Most management tools answer a simple question: where does the company stand today? That is useful, but incomplete. An executive, an advisory firm, an investor or a business development team also wants to know who to compare with, what has changed, which relationships explain the gap and which questions deserve to be examined next. Northstar was born from this requirement: turning company accounts and signals into a comparative, temporal and explainable reading.
01 — An executive’s question, not a table of ratios
Northstar’s golden use case fits in a few sentences: “Is my company doing well? Compared with whom? Why? What do comparable companies that are doing better do differently?” The wording is deliberately accessible. The product must not ask its user to become a financial analyst to understand a gap.
This question changes how the system is built. An isolated ratio becomes an incomplete object. It needs a definition, a value, a period, a benchmark, an evolution, a decomposition, a source and a limit. Northstar therefore does not try to multiply indicators, but to connect the ones that actually change how a situation reads.
02 — Building Company 360 before comparing
A comparison is only reliable if you know who you are comparing. Northstar relies on an entity model that connects a company, its identifiers, its financial years, its activity, its establishments and the public events that can put its trajectory in context. The SIREN company number serves as the identity pivot; period and provenance stay attached to every observation.
The separation between public and private data is structural. Public accounts can form a shared base. An advisory firm, a fund or a company can then bring its own histories, exports or documents. This data stays visible within its own scope, but it can be interpreted with the same analytical reference frame. The system gains depth without turning confidentiality into a secondary variable.
which entity?
which year?
which source?
03 — A benchmark is first a decision about scope
Northstar does not compare a company with an abstract average. It builds an explicit cohort: comparable financial year, similar activity and dimensions that are actually available. Normalised accounts feed a set of financial metrics; V1 similarity relies on a deterministic, weighted distance.
This choice matters for two reasons. First, it makes the score inspectable: users can see which dimensions were matched and which are missing. Second, it prevents the system from giving artificial precision to a cohort that is too thin. An honest benchmark must be able to say it does not have enough material, rather than disguising an absence as certainty.
04 — The benchmark says where. The trajectory asks when.
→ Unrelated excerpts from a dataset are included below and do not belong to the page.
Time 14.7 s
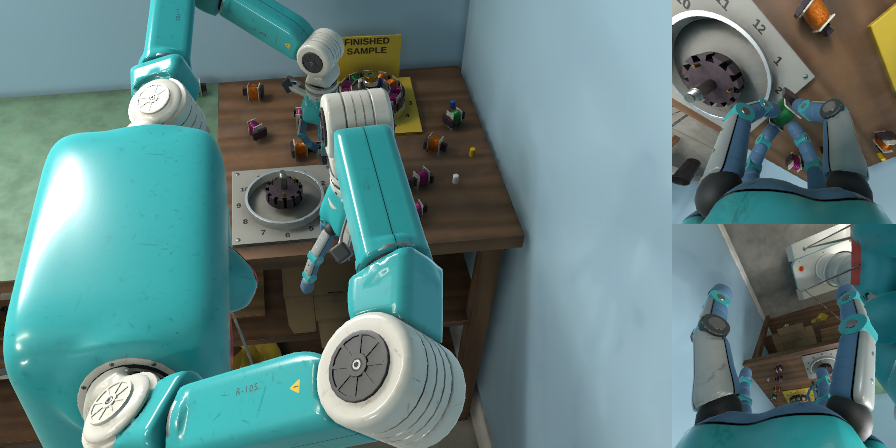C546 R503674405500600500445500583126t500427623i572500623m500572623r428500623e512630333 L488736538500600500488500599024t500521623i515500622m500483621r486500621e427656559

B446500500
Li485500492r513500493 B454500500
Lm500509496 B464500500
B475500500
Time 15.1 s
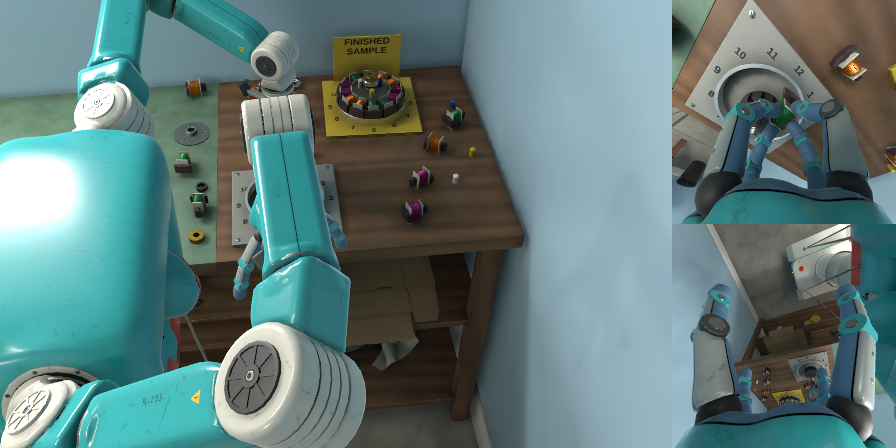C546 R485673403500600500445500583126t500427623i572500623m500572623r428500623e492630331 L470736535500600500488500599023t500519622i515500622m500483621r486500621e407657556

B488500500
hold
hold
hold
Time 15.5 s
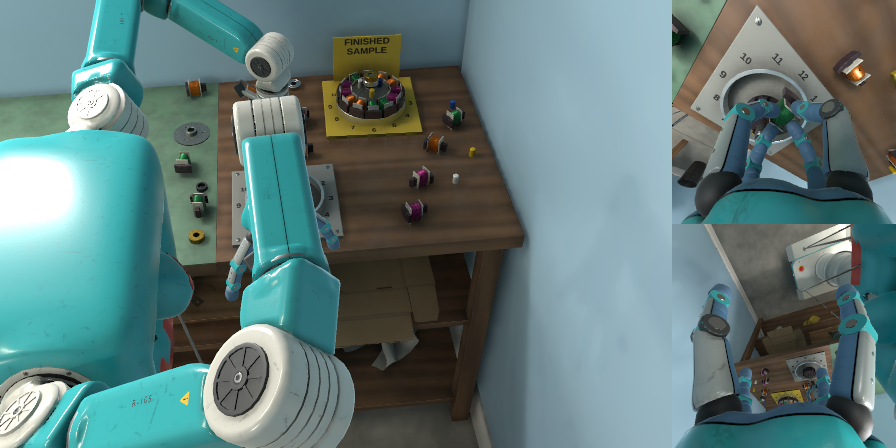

A snapshot can position a company. It does not yet tell its path. The time dimension makes it possible to distinguish a temporarily high margin from a lasting improvement, growth that generates cash from growth that consumes it, or a break from mere measurement noise.
Northstar organises this reading around annual sequences: starting position, evolution, breakpoints, groups of trajectories and the characteristics that differentiate the observed paths. Caution is essential: a historical pattern can flag an area to investigate; it does not automatically become a causal recommendation.
The case presents the analytical logic of the trajectory and the controls around it: every reading stays tied to its scope, its period and its limits.
05 — Explaining a financial signal
A Financial Explanation engine does not just write a sentence around a figure. It unfolds a chain: indicator, definition, value, benchmark, evolution, decomposition, interpretation, possible causes, company-specific evidence, peer evidence, lines to examine, confidence and limits.
A working capital example shows the difference. Saying that working capital to revenue is high describes a gap. Connecting receivables, inventory, suppliers, cash and trajectory makes it possible to ask a more useful question: is growth consuming cash, and which component deserves investigation? The system does not decide in the executive’s place. It makes the next conversation more precise.
06 — The role of the LLM: tell, never fabricate
The Northstar chain separates financial facts, deterministic calculations, the benchmark, trajectories, explanation rules, the evidence package and the narrative. An LLM can help turn this material into understandable text. It must not invent a figure, rewrite a missing period or turn a correlation into advice.
This architecture makes the output reviewable. An important sentence points back to the metric and its source. A hypothesis carries its label. Missing data stays missing. Explainability is not a varnish applied after the model: it is a property of the pipeline.
07 — Five entry points, one engine
The core of Northstar stays the same: Company 360, Financial Understanding, Comparable Universe, Benchmark, Trajectory, Explanation, Evidence. Uses then change according to the decision.
- 01SME management — understand the situation and choose the next investigations.
- 02Portfolio advisory — repeat the reading across hundreds of companies and spot atypical trajectories.
- 03Investment screening — rank cohorts and look for profiles that deserve a closer look.
- 04Due diligence / M&A — put a target in context with real comparables and its history.
- 05B2B sourcing — find companies that resemble the best customers or partners.
08 — A verified core, continuous controls
The current core includes a normalised financial contract, cohort benchmarks, deterministic similarity, API endpoints and a structured public enrichment layer. These elements form a credible foundation for the instrument.
Every capability is exposed with the same standard: the reasons behind a score must be readable, sector references consolidated and historical series checked before any strong claim. At Northstar, the rules are explicit and the limits are part of the product.
Northstar does not promise a magic answer.
It builds a better question, with its evidence.